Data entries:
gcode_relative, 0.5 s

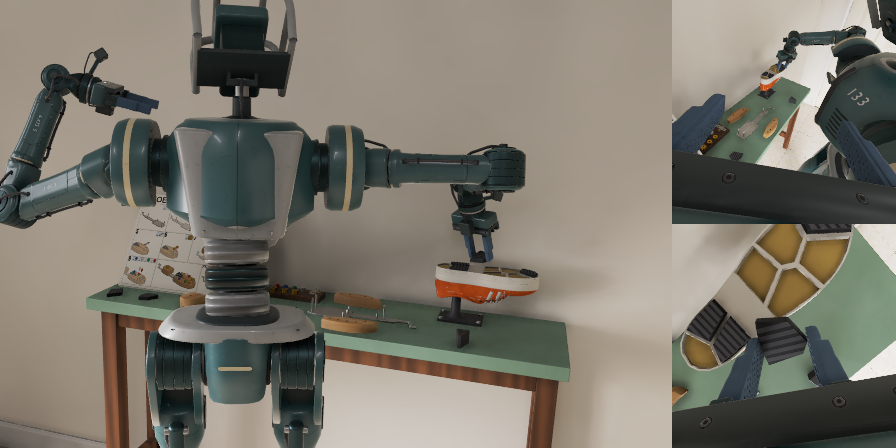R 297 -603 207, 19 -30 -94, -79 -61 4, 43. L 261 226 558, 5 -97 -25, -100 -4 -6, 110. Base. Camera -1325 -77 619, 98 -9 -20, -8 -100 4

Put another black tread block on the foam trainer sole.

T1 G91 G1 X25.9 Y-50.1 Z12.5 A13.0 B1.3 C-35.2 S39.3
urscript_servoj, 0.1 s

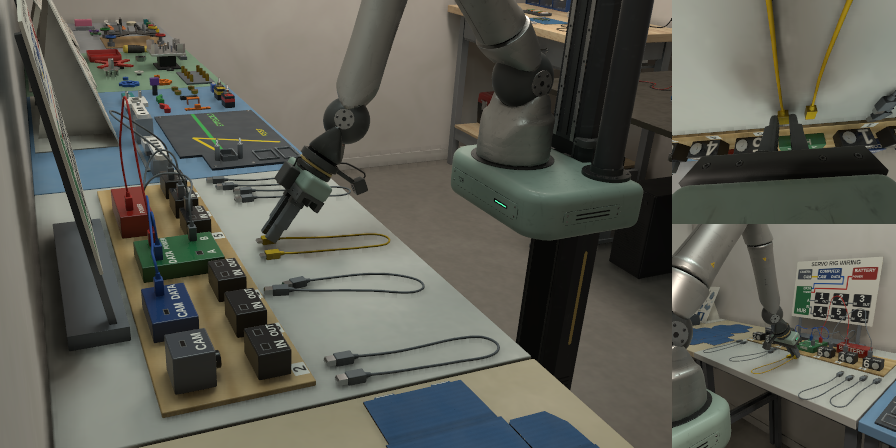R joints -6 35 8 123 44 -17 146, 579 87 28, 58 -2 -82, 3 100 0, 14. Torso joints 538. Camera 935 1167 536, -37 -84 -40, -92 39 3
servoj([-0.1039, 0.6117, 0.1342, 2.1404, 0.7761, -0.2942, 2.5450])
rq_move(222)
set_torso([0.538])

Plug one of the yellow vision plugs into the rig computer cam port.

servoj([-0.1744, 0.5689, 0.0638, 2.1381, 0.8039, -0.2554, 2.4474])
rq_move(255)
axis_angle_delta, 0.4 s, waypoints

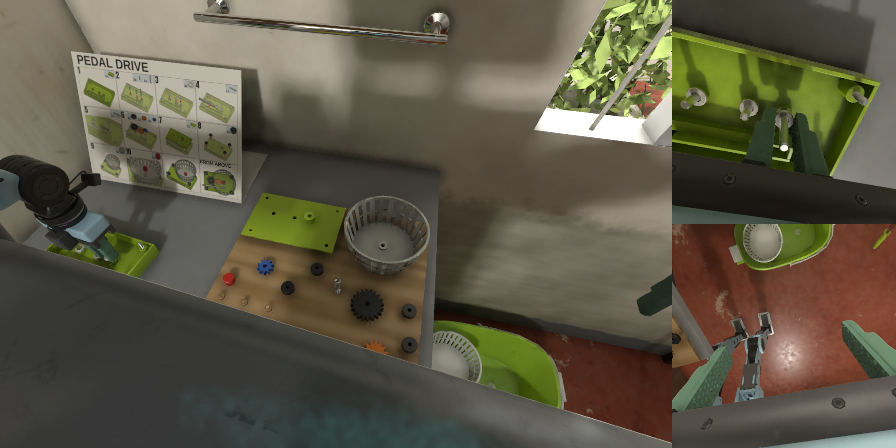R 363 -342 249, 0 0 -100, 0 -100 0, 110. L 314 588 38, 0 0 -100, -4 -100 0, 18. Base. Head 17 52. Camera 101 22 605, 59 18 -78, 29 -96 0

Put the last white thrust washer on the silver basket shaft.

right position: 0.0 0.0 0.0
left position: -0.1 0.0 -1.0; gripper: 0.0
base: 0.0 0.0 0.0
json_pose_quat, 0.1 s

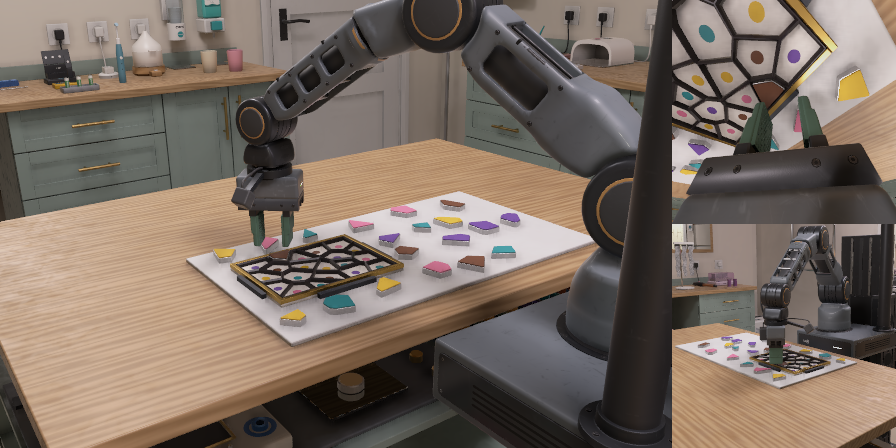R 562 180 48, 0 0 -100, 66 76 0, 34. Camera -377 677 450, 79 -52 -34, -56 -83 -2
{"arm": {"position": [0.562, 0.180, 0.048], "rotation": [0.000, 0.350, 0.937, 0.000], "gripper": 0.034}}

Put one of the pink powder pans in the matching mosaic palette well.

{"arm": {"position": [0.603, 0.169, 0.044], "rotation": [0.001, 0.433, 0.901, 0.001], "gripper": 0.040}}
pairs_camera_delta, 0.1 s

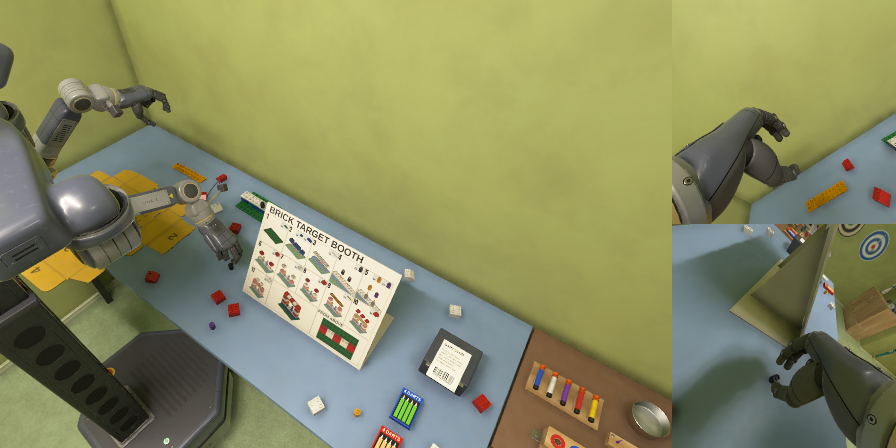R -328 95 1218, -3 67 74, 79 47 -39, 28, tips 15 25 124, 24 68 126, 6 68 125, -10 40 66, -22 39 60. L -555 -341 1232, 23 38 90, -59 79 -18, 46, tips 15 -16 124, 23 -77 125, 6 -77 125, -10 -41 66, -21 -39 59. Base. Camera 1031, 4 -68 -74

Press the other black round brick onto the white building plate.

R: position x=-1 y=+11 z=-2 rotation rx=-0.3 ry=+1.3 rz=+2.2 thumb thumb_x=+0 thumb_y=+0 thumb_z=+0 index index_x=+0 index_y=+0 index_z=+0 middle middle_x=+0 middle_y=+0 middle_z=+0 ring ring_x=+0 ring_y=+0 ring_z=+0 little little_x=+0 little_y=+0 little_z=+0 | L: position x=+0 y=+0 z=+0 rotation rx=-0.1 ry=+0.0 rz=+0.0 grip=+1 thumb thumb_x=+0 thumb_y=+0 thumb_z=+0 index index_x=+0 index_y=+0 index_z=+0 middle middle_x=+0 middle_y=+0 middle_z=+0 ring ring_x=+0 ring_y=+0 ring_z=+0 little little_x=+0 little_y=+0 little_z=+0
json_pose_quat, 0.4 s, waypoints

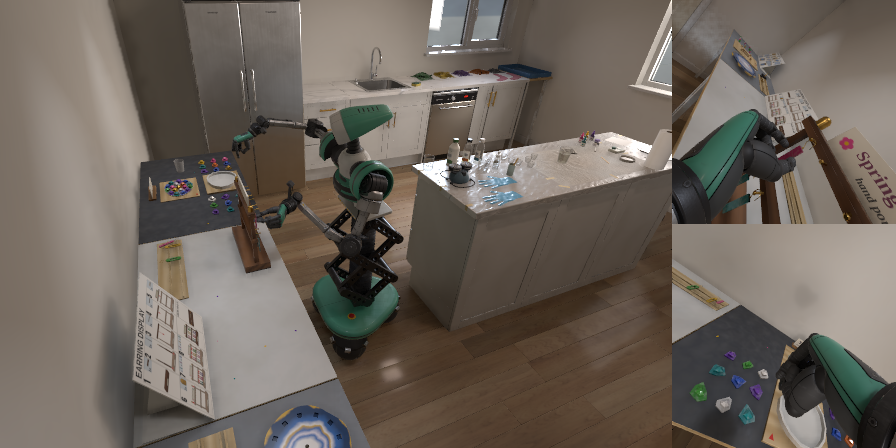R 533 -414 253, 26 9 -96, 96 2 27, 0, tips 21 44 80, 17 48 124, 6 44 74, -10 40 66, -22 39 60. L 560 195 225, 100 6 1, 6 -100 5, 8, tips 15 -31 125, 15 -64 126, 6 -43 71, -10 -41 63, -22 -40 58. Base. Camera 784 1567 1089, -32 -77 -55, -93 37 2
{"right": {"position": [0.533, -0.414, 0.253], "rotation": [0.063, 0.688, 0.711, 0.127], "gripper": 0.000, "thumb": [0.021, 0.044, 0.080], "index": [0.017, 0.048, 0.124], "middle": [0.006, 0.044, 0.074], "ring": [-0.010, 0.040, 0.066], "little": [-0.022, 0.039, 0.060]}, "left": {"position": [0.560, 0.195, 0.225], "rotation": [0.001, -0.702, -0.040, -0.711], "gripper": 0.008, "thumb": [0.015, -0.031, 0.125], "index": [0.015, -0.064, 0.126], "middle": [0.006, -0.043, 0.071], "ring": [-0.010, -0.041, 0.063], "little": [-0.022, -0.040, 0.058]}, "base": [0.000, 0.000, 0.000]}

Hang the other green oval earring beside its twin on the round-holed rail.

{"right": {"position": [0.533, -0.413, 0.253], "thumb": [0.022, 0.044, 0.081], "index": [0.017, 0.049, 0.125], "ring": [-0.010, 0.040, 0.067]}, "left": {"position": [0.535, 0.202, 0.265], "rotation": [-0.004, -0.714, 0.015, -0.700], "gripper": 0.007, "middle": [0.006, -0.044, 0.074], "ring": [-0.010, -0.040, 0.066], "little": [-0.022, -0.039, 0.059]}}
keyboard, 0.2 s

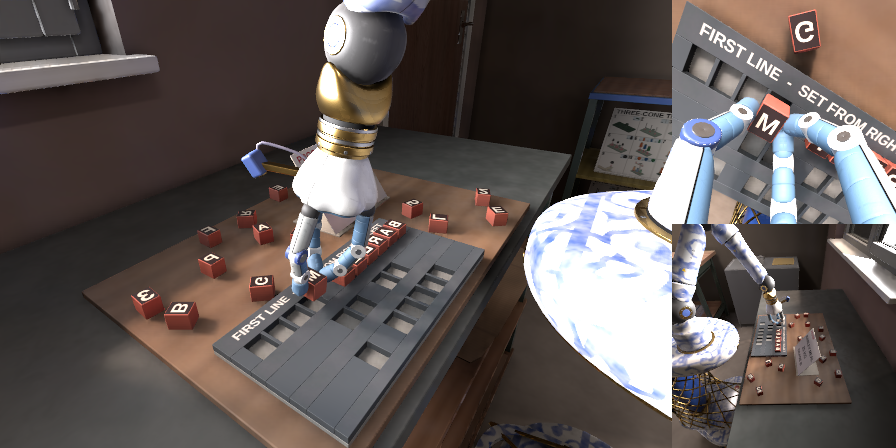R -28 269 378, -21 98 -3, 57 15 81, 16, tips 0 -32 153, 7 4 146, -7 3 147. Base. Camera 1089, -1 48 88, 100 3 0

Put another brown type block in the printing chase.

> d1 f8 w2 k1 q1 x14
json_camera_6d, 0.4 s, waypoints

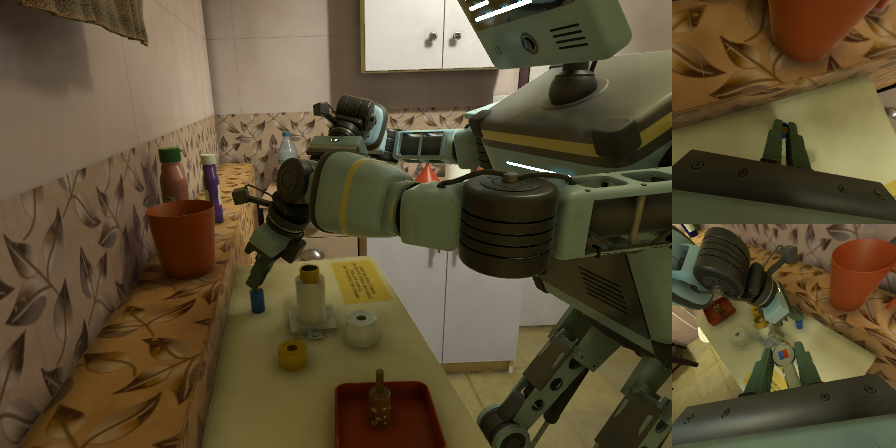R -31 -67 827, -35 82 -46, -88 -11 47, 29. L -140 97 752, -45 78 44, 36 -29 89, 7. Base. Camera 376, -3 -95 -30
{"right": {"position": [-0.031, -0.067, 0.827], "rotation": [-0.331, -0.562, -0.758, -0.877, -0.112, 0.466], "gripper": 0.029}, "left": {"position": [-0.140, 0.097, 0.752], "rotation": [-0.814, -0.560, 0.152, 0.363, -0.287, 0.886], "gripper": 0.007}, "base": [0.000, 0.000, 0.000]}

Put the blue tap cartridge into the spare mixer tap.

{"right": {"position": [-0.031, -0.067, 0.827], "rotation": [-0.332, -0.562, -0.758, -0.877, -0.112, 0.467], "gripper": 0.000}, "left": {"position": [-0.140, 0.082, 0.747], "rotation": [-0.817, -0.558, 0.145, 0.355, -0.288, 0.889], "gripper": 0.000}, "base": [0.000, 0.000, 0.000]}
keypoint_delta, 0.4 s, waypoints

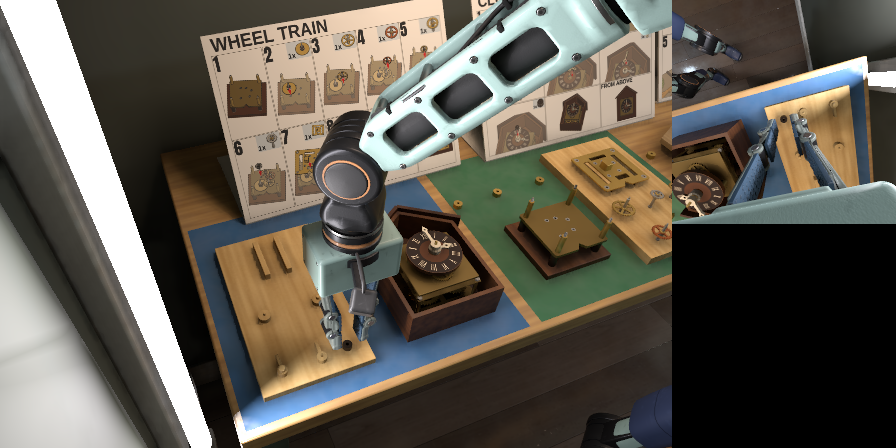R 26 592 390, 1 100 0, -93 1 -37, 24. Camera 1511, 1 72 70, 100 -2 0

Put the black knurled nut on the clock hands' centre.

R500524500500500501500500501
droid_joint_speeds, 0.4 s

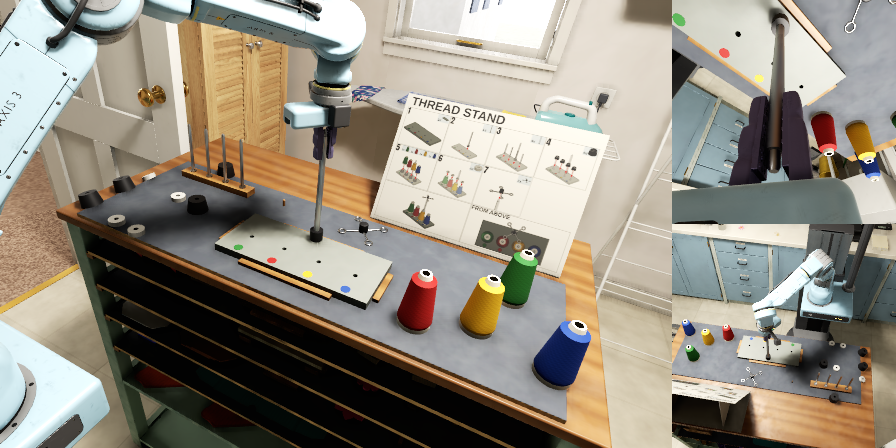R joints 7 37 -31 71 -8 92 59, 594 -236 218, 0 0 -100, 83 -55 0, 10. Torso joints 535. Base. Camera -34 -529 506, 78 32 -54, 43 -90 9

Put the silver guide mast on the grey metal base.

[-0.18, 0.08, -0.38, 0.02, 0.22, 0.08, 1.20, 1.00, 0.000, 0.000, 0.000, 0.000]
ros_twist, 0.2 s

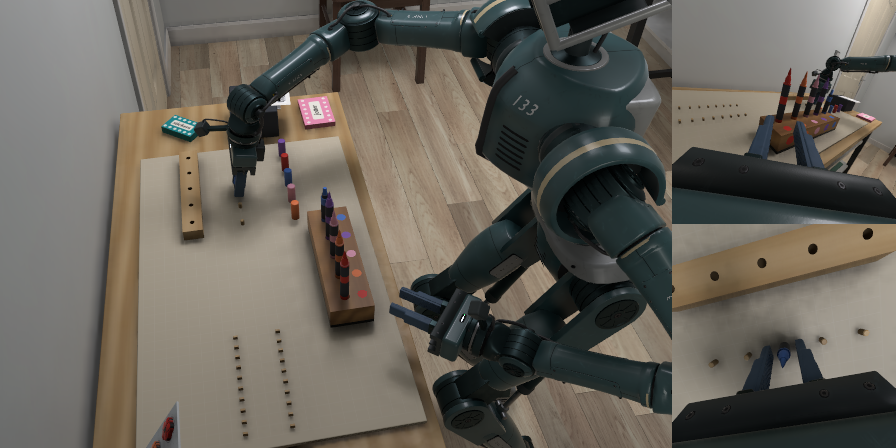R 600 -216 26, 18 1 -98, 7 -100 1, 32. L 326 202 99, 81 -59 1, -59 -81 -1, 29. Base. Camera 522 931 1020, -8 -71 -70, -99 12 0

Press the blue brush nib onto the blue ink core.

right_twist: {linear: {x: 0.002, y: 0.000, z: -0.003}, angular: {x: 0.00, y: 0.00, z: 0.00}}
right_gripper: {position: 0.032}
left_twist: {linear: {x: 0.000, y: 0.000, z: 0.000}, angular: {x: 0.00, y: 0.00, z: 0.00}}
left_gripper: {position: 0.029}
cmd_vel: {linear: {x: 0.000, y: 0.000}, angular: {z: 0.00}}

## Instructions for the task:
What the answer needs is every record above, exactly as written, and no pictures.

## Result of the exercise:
gcode_relative, 0.5 s

R 297 -603 207, 19 -30 -94, -79 -61 4, 43. L 261 226 558, 5 -97 -25, -100 -4 -6, 110. Base. Camera -1325 -77 619, 98 -9 -20, -8 -100 4

Put another black tread block on the foam trainer sole.

T1 G91 G1 X25.9 Y-50.1 Z12.5 A13.0 B1.3 C-35.2 S39.3
urscript_servoj, 0.1 s

R joints -6 35 8 123 44 -17 146, 579 87 28, 58 -2 -82, 3 100 0, 14. Torso joints 538. Camera 935 1167 536, -37 -84 -40, -92 39 3
servoj([-0.1039, 0.6117, 0.1342, 2.1404, 0.7761, -0.2942, 2.5450])
rq_move(222)
set_torso([0.538])

Plug one of the yellow vision plugs into the rig computer cam port.

servoj([-0.1744, 0.5689, 0.0638, 2.1381, 0.8039, -0.2554, 2.4474])
rq_move(255)
axis_angle_delta, 0.4 s, waypoints

R 363 -342 249, 0 0 -100, 0 -100 0, 110. L 314 588 38, 0 0 -100, -4 -100 0, 18. Base. Head 17 52. Camera 101 22 605, 59 18 -78, 29 -96 0

Put the last white thrust washer on the silver basket shaft.

right position: 0.0 0.0 0.0
left position: -0.1 0.0 -1.0; gripper: 0.0
base: 0.0 0.0 0.0
json_pose_quat, 0.1 s

R 562 180 48, 0 0 -100, 66 76 0, 34. Camera -377 677 450, 79 -52 -34, -56 -83 -2
{"arm": {"position": [0.562, 0.180, 0.048], "rotation": [0.000, 0.350, 0.937, 0.000], "gripper": 0.034}}

Put one of the pink powder pans in the matching mosaic palette well.

{"arm": {"position": [0.603, 0.169, 0.044], "rotation": [0.001, 0.433, 0.901, 0.001], "gripper": 0.040}}
pairs_camera_delta, 0.1 s

R -328 95 1218, -3 67 74, 79 47 -39, 28, tips 15 25 124, 24 68 126, 6 68 125, -10 40 66, -22 39 60. L -555 -341 1232, 23 38 90, -59 79 -18, 46, tips 15 -16 124, 23 -77 125, 6 -77 125, -10 -41 66, -21 -39 59. Base. Camera 1031, 4 -68 -74

Press the other black round brick onto the white building plate.

R: position x=-1 y=+11 z=-2 rotation rx=-0.3 ry=+1.3 rz=+2.2 thumb thumb_x=+0 thumb_y=+0 thumb_z=+0 index index_x=+0 index_y=+0 index_z=+0 middle middle_x=+0 middle_y=+0 middle_z=+0 ring ring_x=+0 ring_y=+0 ring_z=+0 little little_x=+0 little_y=+0 little_z=+0 | L: position x=+0 y=+0 z=+0 rotation rx=-0.1 ry=+0.0 rz=+0.0 grip=+1 thumb thumb_x=+0 thumb_y=+0 thumb_z=+0 index index_x=+0 index_y=+0 index_z=+0 middle middle_x=+0 middle_y=+0 middle_z=+0 ring ring_x=+0 ring_y=+0 ring_z=+0 little little_x=+0 little_y=+0 little_z=+0
json_pose_quat, 0.4 s, waypoints

R 533 -414 253, 26 9 -96, 96 2 27, 0, tips 21 44 80, 17 48 124, 6 44 74, -10 40 66, -22 39 60. L 560 195 225, 100 6 1, 6 -100 5, 8, tips 15 -31 125, 15 -64 126, 6 -43 71, -10 -41 63, -22 -40 58. Base. Camera 784 1567 1089, -32 -77 -55, -93 37 2
{"right": {"position": [0.533, -0.414, 0.253], "rotation": [0.063, 0.688, 0.711, 0.127], "gripper": 0.000, "thumb": [0.021, 0.044, 0.080], "index": [0.017, 0.048, 0.124], "middle": [0.006, 0.044, 0.074], "ring": [-0.010, 0.040, 0.066], "little": [-0.022, 0.039, 0.060]}, "left": {"position": [0.560, 0.195, 0.225], "rotation": [0.001, -0.702, -0.040, -0.711], "gripper": 0.008, "thumb": [0.015, -0.031, 0.125], "index": [0.015, -0.064, 0.126], "middle": [0.006, -0.043, 0.071], "ring": [-0.010, -0.041, 0.063], "little": [-0.022, -0.040, 0.058]}, "base": [0.000, 0.000, 0.000]}

Hang the other green oval earring beside its twin on the round-holed rail.

{"right": {"position": [0.533, -0.413, 0.253], "thumb": [0.022, 0.044, 0.081], "index": [0.017, 0.049, 0.125], "ring": [-0.010, 0.040, 0.067]}, "left": {"position": [0.535, 0.202, 0.265], "rotation": [-0.004, -0.714, 0.015, -0.700], "gripper": 0.007, "middle": [0.006, -0.044, 0.074], "ring": [-0.010, -0.040, 0.066], "little": [-0.022, -0.039, 0.059]}}
keyboard, 0.2 s

R -28 269 378, -21 98 -3, 57 15 81, 16, tips 0 -32 153, 7 4 146, -7 3 147. Base. Camera 1089, -1 48 88, 100 3 0

Put another brown type block in the printing chase.

> d1 f8 w2 k1 q1 x14
json_camera_6d, 0.4 s, waypoints

R -31 -67 827, -35 82 -46, -88 -11 47, 29. L -140 97 752, -45 78 44, 36 -29 89, 7. Base. Camera 376, -3 -95 -30
{"right": {"position": [-0.031, -0.067, 0.827], "rotation": [-0.331, -0.562, -0.758, -0.877, -0.112, 0.466], "gripper": 0.029}, "left": {"position": [-0.140, 0.097, 0.752], "rotation": [-0.814, -0.560, 0.152, 0.363, -0.287, 0.886], "gripper": 0.007}, "base": [0.000, 0.000, 0.000]}

Put the blue tap cartridge into the spare mixer tap.

{"right": {"position": [-0.031, -0.067, 0.827], "rotation": [-0.332, -0.562, -0.758, -0.877, -0.112, 0.467], "gripper": 0.000}, "left": {"position": [-0.140, 0.082, 0.747], "rotation": [-0.817, -0.558, 0.145, 0.355, -0.288, 0.889], "gripper": 0.000}, "base": [0.000, 0.000, 0.000]}
keypoint_delta, 0.4 s, waypoints

R 26 592 390, 1 100 0, -93 1 -37, 24. Camera 1511, 1 72 70, 100 -2 0

Put the black knurled nut on the clock hands' centre.

R500524500500500501500500501
droid_joint_speeds, 0.4 s

R joints 7 37 -31 71 -8 92 59, 594 -236 218, 0 0 -100, 83 -55 0, 10. Torso joints 535. Base. Camera -34 -529 506, 78 32 -54, 43 -90 9

Put the silver guide mast on the grey metal base.

[-0.18, 0.08, -0.38, 0.02, 0.22, 0.08, 1.20, 1.00, 0.000, 0.000, 0.000, 0.000]
ros_twist, 0.2 s

R 600 -216 26, 18 1 -98, 7 -100 1, 32. L 326 202 99, 81 -59 1, -59 -81 -1, 29. Base. Camera 522 931 1020, -8 -71 -70, -99 12 0

Press the blue brush nib onto the blue ink core.

right_twist: {linear: {x: 0.002, y: 0.000, z: -0.003}, angular: {x: 0.00, y: 0.00, z: 0.00}}
right_gripper: {position: 0.032}
left_twist: {linear: {x: 0.000, y: 0.000, z: 0.000}, angular: {x: 0.00, y: 0.00, z: 0.00}}
left_gripper: {position: 0.029}
cmd_vel: {linear: {x: 0.000, y: 0.000}, angular: {z: 0.00}}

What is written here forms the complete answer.